Bacteria that “eat” dynamite

Among the first to identify bacteria that break down nitroglycerin, the active component of dynamite, UW–Madison researchers now have identified two enzymes that enable bacteria to degrade both nitroglycerin and TNT, another explosive. The scientists have sequenced the genes that code for the two enzymes.

“Others have found bacteria that can degrade nitroglycerin, but this is the first time anyone has purified and characterized the enzymes that can take the initial step in breaking down TNT,” says bacteriologist Glenn Chambliss, the project’s leader.

The findings may lead to biologically-based methods for cleaning up sites contaminated with toxic residues left from manufacturing explosives.

The two enzymes, each produced by a different Pseudomonas species, are flavoproteins. “Flavoproteins are common to many soil dwelling bacteria,” says Chambliss, who chairs the Department of Bacteriology in the College of Agricultural and Life Sciences. “As a group, these yellow enzymes appear to help bacteria protect themselves from natural chemicals in the soil. Many flavoproteins can degrade a range of different chemicals.”

The findings may lead to biologically-based methods for cleaning up sites contaminated with toxic residues left from manufacturing explosives, according to Chambliss.
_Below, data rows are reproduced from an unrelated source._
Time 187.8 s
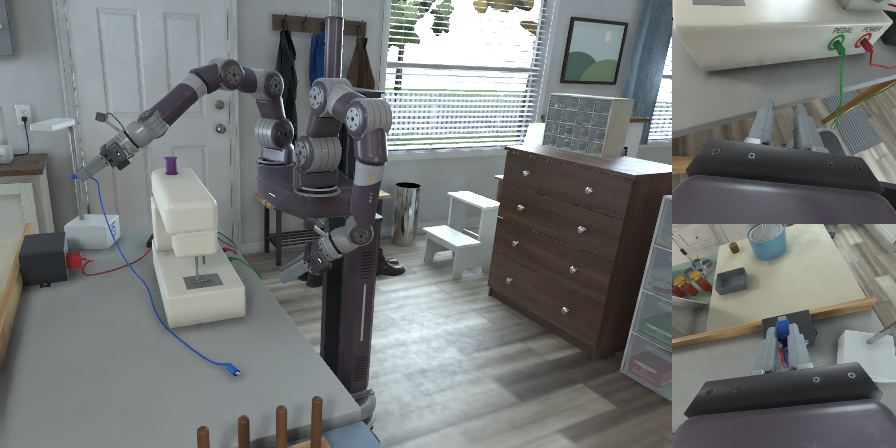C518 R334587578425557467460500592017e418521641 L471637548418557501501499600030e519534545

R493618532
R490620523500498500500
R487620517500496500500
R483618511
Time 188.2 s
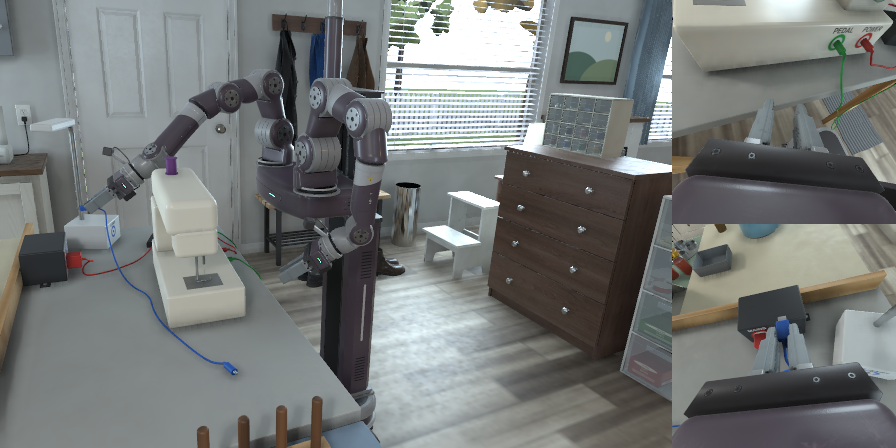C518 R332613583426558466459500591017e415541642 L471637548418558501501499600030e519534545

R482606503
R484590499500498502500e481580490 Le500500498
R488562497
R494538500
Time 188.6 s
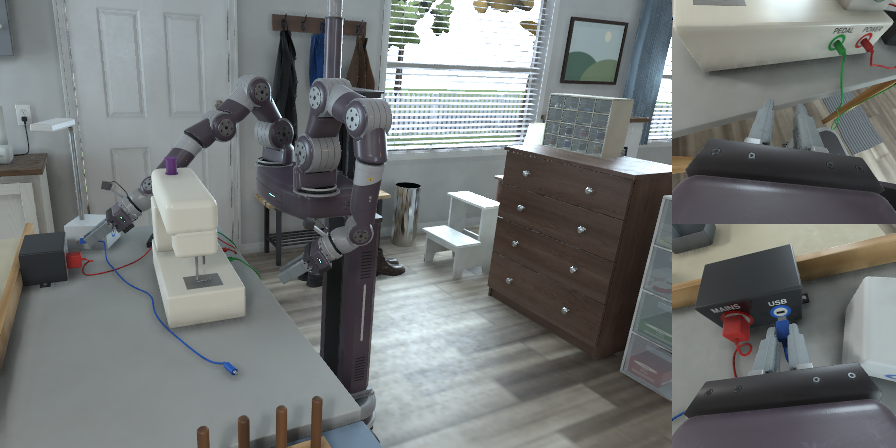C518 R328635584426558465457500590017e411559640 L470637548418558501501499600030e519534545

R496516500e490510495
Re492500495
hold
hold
He hopes to identify or engineer bacterial strains that can help clean up such sites.

There are an estimated 10,000 U.S. sites contaminated with explosives and related compounds. The materials include: TNT (trinitrotoluene); DNT (dinitrotoluene); nitroglycerin; and nitrocellulose, also known as smokeless gunpowder. TNT and DNT are particularly thorny environmental contaminants because they are toxic and break down extremely slowly.

“My real love is trying to figure out what makes bugs tick,” Chambliss says. But as a youth in East Texas, he first developed a love of the outdoors. When the opportunity came along to wed his two passions, the former Madison Audubon Society president became interested in finding bacteria that might help clean up polluted sites. Ultimately, he wants to learn how bacteria, which have been around for billions of years, developed the ability to degrade man-made chemicals that first appeared about 150 years ago.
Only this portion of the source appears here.